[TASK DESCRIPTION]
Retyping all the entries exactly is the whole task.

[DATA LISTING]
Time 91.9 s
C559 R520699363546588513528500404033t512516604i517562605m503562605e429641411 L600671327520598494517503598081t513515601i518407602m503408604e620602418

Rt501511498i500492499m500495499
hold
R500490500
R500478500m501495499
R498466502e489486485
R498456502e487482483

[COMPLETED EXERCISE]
Time 91.9 s
C559 R520699363546588513528500404033t512516604i517562605m503562605e429641411 L600671327520598494517503598081t513515601i518407602m503408604e620602418

Rt501511498i500492499m500495499
hold
R500490500
R500478500m501495499
R498466502e489486485
R498456502e487482483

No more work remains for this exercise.